Saturday Tailgate: LSU

The Vanderbilt Commodores sit at 0-2 on the season. The last time Vanderbilt started 0-2, it was 2015, and the Commodores drilled Austin Peay for their first win of the season. (Like this year, the two losses to open 2015 came against Georgia and a team coached by Jeff Brohm.) Vanderbilt also opened the season 0-2 in 2014, and we all remember what happened that season.

Sounding ominous yet? Well, in 2012, Vanderbilt opened the season 0-2 and then, after a 58-0 win over Presbyterian, got drilled 48-3 by Georgia. They’d win 8 of 9 to finish the season, though, ending the year with a 9-4 record.

On the other hand, all three of those teams got a win in their third game. So, too, did Robbie Caldwell’s 2010 team, which opened with losses to Northwestern and LSU before hastening the end of the Houston Nutt era at Ole Miss for the first of the SEC Media Days GOAT’s two career wins as a head coach. To find a Vanderbilt team that started the year 0-3, you have to go all the way back to 2006, Bobby Johnson’s first post-Jay Cutler team. That team started the season by playing Michigan, Alabama, and Arkansas, and predictably lost all of them. Meanwhile, here’s a list of some other Vanderbilt teams that started the year 0-3 and how they finished the season…

  • 2004: 2-9
  • 2000: 3-8
  • 1998 (started 0-6): 2-9
  • 1996 (started 0-4): 2-9
  • 1995 (started 0-7): 2-9
  • 1986: 1-10
  • 1980 (started 0-6): 2-9
  • 1979 (started 0-7): 1-10
  • 1969: 4-6
  • 1964: 3-6-1
  • 1963 (started 0-6): 1-7-2
  • 1962 (started 0-8): 1-9
  • 1960 (started 0-4): 3-7

I mean, you’re starting to get the picture. I only went back to 1960, but no Vanderbilt team has started the season with three straight losses and finished with a winning record (granted, not many Vanderbilt teams since 1960 have finished with a winning record, period.) Only two of them even won four games, and only five of them won three. Now, I’ll grant that most of these were bad teams, and for a few of them the losing didn’t stop at 0-3.

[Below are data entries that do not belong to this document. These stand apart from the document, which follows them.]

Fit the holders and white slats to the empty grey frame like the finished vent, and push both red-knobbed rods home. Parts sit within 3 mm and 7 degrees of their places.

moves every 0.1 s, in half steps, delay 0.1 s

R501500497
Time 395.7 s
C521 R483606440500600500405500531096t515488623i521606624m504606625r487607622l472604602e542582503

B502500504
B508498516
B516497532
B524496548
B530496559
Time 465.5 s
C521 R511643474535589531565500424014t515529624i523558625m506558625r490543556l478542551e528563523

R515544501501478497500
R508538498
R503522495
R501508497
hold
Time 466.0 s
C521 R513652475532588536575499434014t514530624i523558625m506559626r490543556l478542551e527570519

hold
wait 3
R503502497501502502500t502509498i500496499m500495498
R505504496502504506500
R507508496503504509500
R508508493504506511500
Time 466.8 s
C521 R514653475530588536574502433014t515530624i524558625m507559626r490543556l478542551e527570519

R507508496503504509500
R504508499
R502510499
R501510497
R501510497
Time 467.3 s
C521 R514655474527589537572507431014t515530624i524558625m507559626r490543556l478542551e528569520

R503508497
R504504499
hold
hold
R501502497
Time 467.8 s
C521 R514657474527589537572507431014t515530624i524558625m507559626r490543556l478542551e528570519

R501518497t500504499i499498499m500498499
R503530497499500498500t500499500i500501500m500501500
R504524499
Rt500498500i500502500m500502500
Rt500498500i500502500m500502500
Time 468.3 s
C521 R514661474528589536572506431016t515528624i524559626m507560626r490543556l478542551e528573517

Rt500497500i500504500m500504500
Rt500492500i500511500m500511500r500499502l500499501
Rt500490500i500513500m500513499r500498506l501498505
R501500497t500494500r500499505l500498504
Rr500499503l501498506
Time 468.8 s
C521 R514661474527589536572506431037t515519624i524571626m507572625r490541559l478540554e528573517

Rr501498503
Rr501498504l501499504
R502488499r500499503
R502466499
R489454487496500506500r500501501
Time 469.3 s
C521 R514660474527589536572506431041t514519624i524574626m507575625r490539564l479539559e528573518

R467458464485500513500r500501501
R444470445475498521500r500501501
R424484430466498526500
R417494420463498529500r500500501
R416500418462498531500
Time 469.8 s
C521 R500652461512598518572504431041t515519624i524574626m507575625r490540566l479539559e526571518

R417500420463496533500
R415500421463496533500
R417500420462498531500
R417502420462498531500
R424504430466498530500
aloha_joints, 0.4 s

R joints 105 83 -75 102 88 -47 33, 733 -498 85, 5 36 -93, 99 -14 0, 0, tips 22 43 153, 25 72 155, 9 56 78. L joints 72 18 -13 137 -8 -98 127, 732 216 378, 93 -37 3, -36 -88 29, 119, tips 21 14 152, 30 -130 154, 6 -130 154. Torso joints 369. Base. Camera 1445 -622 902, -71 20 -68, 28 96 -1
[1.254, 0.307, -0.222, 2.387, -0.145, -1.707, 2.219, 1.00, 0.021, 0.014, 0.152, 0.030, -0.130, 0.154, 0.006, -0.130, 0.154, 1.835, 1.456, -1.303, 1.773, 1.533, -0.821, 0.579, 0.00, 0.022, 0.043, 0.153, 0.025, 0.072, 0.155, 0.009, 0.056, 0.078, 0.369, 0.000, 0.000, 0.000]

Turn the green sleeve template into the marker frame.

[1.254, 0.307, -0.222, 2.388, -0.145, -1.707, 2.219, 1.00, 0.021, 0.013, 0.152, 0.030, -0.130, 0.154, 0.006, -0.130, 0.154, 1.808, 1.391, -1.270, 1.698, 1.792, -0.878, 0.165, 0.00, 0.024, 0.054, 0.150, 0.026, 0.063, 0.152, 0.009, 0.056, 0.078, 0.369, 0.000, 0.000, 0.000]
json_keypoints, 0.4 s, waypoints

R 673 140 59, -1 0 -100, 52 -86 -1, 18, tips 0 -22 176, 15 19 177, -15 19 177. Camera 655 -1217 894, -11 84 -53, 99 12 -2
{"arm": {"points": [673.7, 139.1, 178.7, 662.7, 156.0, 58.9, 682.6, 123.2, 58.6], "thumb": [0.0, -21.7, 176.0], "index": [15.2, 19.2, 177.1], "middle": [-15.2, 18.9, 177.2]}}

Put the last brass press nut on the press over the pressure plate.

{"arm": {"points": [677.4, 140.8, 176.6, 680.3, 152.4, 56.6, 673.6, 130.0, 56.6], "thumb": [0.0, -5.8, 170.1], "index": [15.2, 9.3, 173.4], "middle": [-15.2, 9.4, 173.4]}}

Then again, the 2006 team — which started the season 0-3 against a brutal schedule, and while trying to replace the school’s all-time leading passer (a.k.a. exactly like this year’s team) was one of the two that finished with four wins. Of course, we’re also well past the point that “at least we didn’t go 2-10!” is viewed as progress. At least to my untrained eye, the first two games of this season were nowhere near as brutal as the first two games of 2014 or even 2015. At some point, this team is going to get in the win column.

But they probably won’t this week…

AoG Week in Review

Today’s opponent: the LSU Tigers. LSU suddenly has an excellent offense to go with its usual stifling defense, and the result is a team that’s won its three games this season by a total score of 165 to 55. 38 of those 55 points were scored by Texas, a team that is not at all comparable to Vanderbilt. Derek Mason showed the proper amount of respect for LSU in his weekly press conference.

The depth chart saw some minor changes this week; Devin Cochran might be back on Saturday, which would be a huge boost for an offensive line that’s struggled to create running lanes for Ke’Shawn Vaughn or to give Riley Neal the time needed to find his receivers. With or without Cochran, though, Vanderbilt needs to find something that works on the offensive side of the ball. While the offense is averaging 5.2 yards per play, that’s not enough to keep up with a defense that’s suddenly allowing 7.8 yards per play.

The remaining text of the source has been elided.